How the Catalan referendum was hatched in Elna

A group of volunteers hid the ballot boxes before voting day in attics and car boots

Xavi Tedó
3 min
Les urnes arribant en cotxe a un punt de votació.

Preparations for the 1-O referendum began in the same place where, 80 years ago, 600 babies were born to Spanish Civil War refugees imprisoned in the Argelès-sur-Mer concentration camp. Elna, a small town in Northern Catalonia [the Catalan territory ceded to France by Spain through the signing of the Treaty of the Pyrenees in 1659], was chosen to safeguard the most sought-after prize for the Spanish security forces who have been sent to Catalonia over the last two weeks: the ballot boxes. They were sent from China over three weeks ago. Smart Dragon Ballot Expert, the Chinese company which manufactures boxes like those used by the Catalan government on Sunday, confirmed it had shipped 10,000 boxes to France, though not to Spain. After eight decades, Elna was once more witness to a key event in Catalonia’s history: the ballot boxes for the 1-O referendum were kept in the same place where hundreds of Republican women gave birth in a maternity hospital created by Elisabeth Eidenbenz, a nurse who risked everything to help others. Like Eidenbenz, hundreds of anonymous people have taken great risks in recent months in Catalonia, in this case in order to ensure that on Sunday every polling station was equipped with ballot boxes and voting slips.

An army of anonymous individuals discreetly worked behind the scenes over several days, in order to distribute the election material. Students, workers, OAPs, grandparents, parents and people on the dole managed to keep the whole operation a secret, working in conjunction with the Catalan government to make the vote possible. Some stored the ballot boxes, while others were responsible for distributing them. All without a word to anyone, since they had been sworn to secrecy to avoid attempts by the forces of the Spanish state to stop the referendum from going ahead.

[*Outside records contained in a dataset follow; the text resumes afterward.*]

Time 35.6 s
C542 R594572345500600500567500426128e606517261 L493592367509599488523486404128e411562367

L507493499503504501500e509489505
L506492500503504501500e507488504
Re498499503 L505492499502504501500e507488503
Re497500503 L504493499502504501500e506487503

Such precautions meant no information leaked out, thanks to the work of hundreds of individuals who spent recent weeks ensuring that the referendum would become a reality. It was a sizeable organisation, but the key was that, ultimately, no one had access to every detail of the strategy. The mechanism worked like clockwork, with each individual only receiving the precise instructions they needed to play their part.

Every area had a referendum coordinator who was in charge of centralizing and directing the organisation in each municipality. In the case of towns with a pro-independence local government, the individual was chosen by the mayor. The coordinators, who mostly had links to the ANC or government parties —ERC and PDECa, with the support of their youth wings—, contacted trustworthy individuals to safeguard the ballot boxes and other election material, such as envelopes, voting papers and other official documentation. In some municipalities the material was spread among a small group of people so that no one individual could be caught with ballot papers, voting slips and the electoral register, the three essential elements for a vote to take place.

In Elna itself, the material was hidden in several vans two weeks ago. The ballot boxes were delivered to counties across Catalonia several days ago, in some cases by avoiding police check points. It was then necessary to distribute them to each town and village. This is when the riskier and more complex second phase began.

No phone calls or WhatsApp messages

Communication among the volunteers prepared to hide voting slips and ballot boxes was conducted with extreme caution and careful planning. No information was passed on by phone or even in a WhatsApp message. Thousands of individuals downloaded the messaging apps Telegram and Signal, which are more secure, although most of the instructions were relayed in person. Even when information was passed on face to face, those involved turned off their cell phones, in case they were bugged. Everyone went to great lengths not to let slip the smallest detail, since the intelligence services and the thousands of Spanish Police and Guardia Civil officers stationed in Catalonia these days were doing their utmost to prevent the referendum from going ahead.

In most cases, the orders were to keep the ballot boxes under lock and key. The volunteers found all manner of places to hide them, as if they were some sort of treasure: these ranged from attics to storerooms and, in many instances, the boot of their car. The latter was the perfect hiding place for the organizers of the 1-O, particularly as in many cases they used cars which were not the ones they used for work. They also hid the ballot boxes in the boots of cars when the police appeared at the polling stations to confiscate them.

According to those who were involved in this enormous undertaking, they kept their role a secret from family and friends, particularly the fact that they had the ballot boxes in their possession. Those responsible for guarding the ballot boxes left their families in the dark, except for a couple of instances when they told someone in their organisation or political party. "Everything’s being taken care of" was an oft-repeated phrase in the days leading up to the referendum, in an attempt to allay people’s fears. The volunteers’ final mission was to take the ballot boxes to the polling stations. In some cases they did so at dawn, while others waited until just before the polls opened. They did not fail in their duty.